Worst Miscarriage Pain!!
So I found out at 12 weeks that we lost our little “Bruno”. Devastating to say the least, I then had to tell my 2 young daughters who were so excited that mommy wasn’t going to have a baby.
We took the girls out to the trampoline park to distract them and while there I started having pains ( I didn’t jump) went to the restroom and of course nature decided that was the moment to release. I had heavy bleeding but just slight cramping.
Came home laid down and prepared to be in major pain, it didn’t come just everything else.
Woke up yesterday and felt off but was okay. Pain had started and cramping had started. While sitting in my office trying to work, I felt like I needed to throw up, while walking upstairs away from my girls ( didn’t want them to see me) I felt this SHARP pain on my right side! I can take pain but this!!!!!!! I went from cooking breakfast to working to not being able to sit up straight!
I just knew something was wrong!
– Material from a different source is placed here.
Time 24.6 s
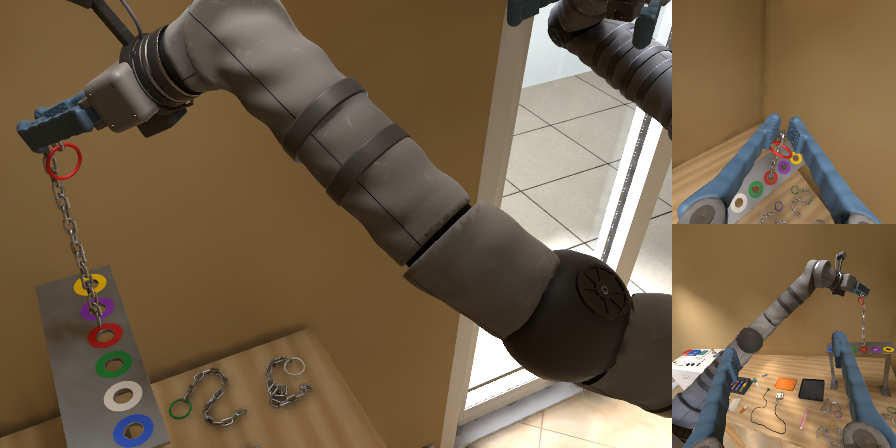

I then started throwing up and shaking, I called my husband who had left for work but got no answer, I was forced to call my son who was downstairs, I hated that I had to call him but I knew something was wrong. He called my mother in love when I started throwing up stomach bile. I was sick!!!
He called the ambulance, MiL was on her way and I started trying to get dressed. By now I’m shaking, cold, crying and in severe pain.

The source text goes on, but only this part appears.